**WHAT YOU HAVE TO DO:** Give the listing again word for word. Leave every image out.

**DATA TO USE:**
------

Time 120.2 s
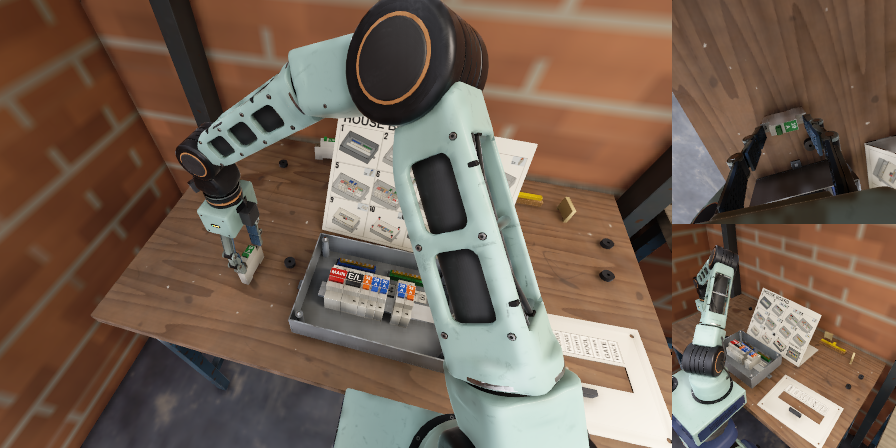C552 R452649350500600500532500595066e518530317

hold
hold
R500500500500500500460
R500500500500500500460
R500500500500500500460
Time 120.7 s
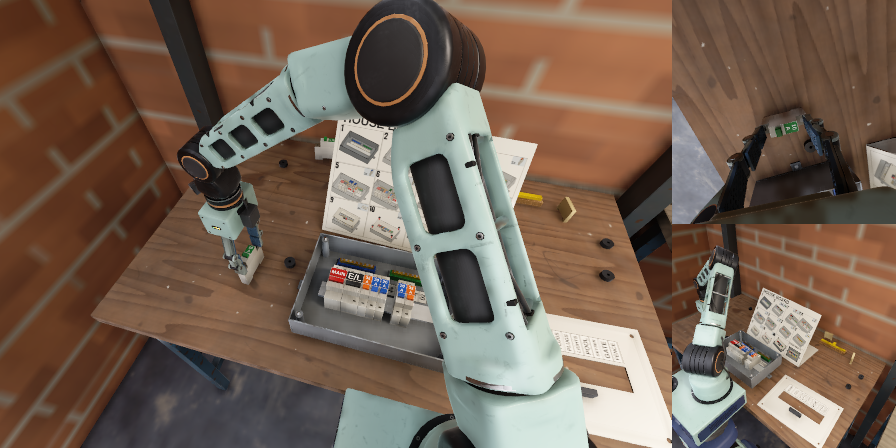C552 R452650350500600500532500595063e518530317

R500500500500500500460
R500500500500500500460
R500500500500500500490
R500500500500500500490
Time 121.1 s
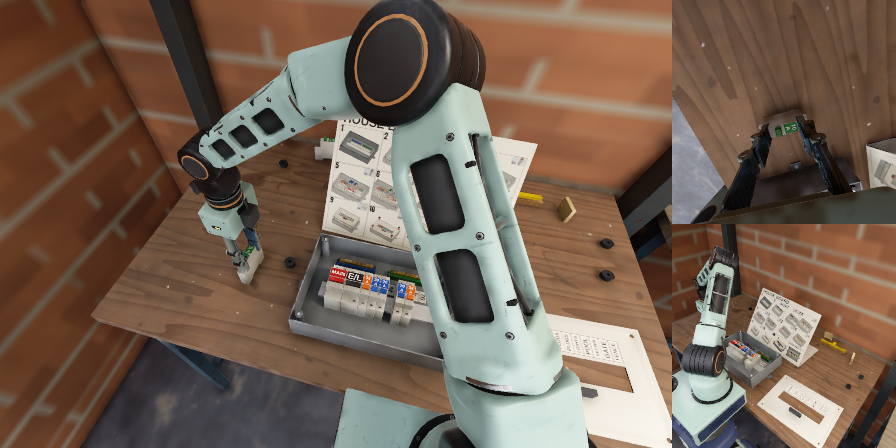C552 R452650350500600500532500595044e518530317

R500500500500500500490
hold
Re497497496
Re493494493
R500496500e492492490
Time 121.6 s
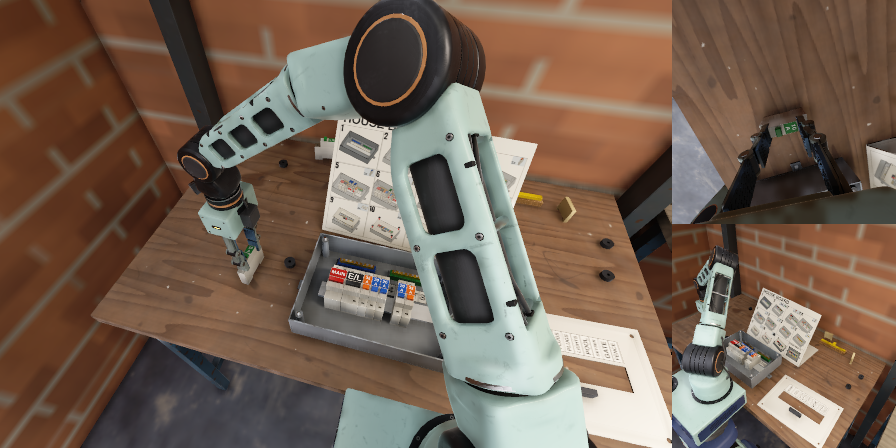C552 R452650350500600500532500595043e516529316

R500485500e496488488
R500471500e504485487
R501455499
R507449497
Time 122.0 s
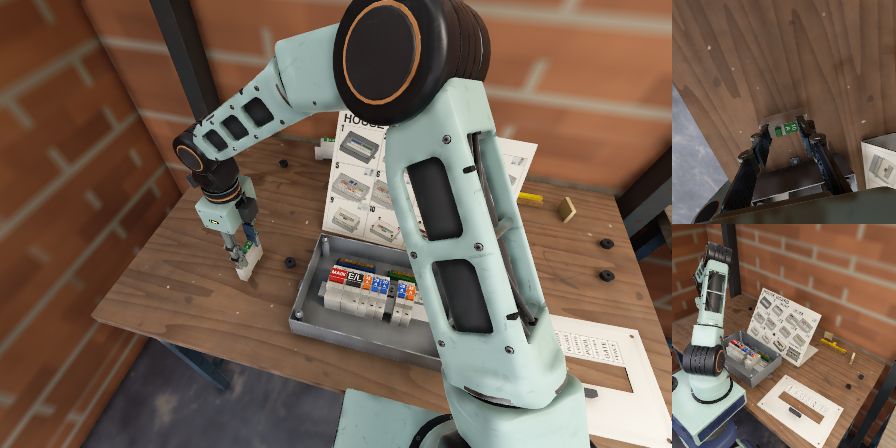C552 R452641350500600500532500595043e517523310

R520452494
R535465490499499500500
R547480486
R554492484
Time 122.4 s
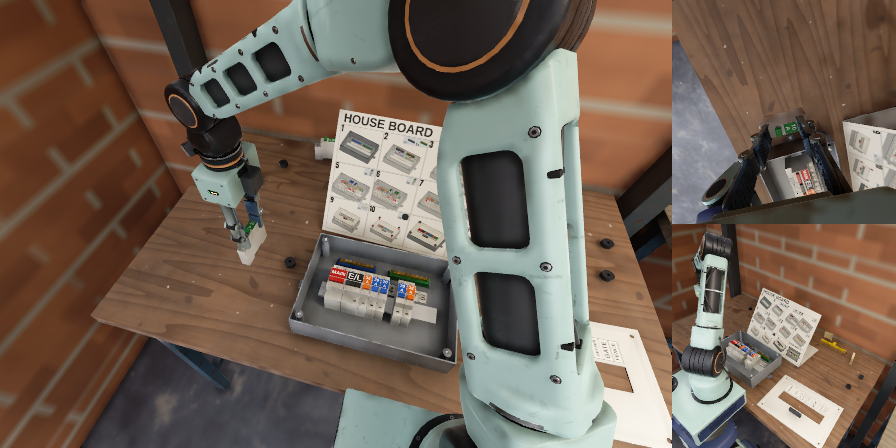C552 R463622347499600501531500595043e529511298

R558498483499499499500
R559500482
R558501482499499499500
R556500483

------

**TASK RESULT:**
Time 120.2 s
C552 R452649350500600500532500595066e518530317

hold
hold
R500500500500500500460
R500500500500500500460
R500500500500500500460
Time 120.7 s
C552 R452650350500600500532500595063e518530317

R500500500500500500460
R500500500500500500460
R500500500500500500490
R500500500500500500490
Time 121.1 s
C552 R452650350500600500532500595044e518530317

R500500500500500500490
hold
Re497497496
Re493494493
R500496500e492492490
Time 121.6 s
C552 R452650350500600500532500595043e516529316

R500485500e496488488
R500471500e504485487
R501455499
R507449497
Time 122.0 s
C552 R452641350500600500532500595043e517523310

R520452494
R535465490499499500500
R547480486
R554492484
Time 122.4 s
C552 R463622347499600501531500595043e529511298

R558498483499499499500
R559500482
R558501482499499499500
R556500483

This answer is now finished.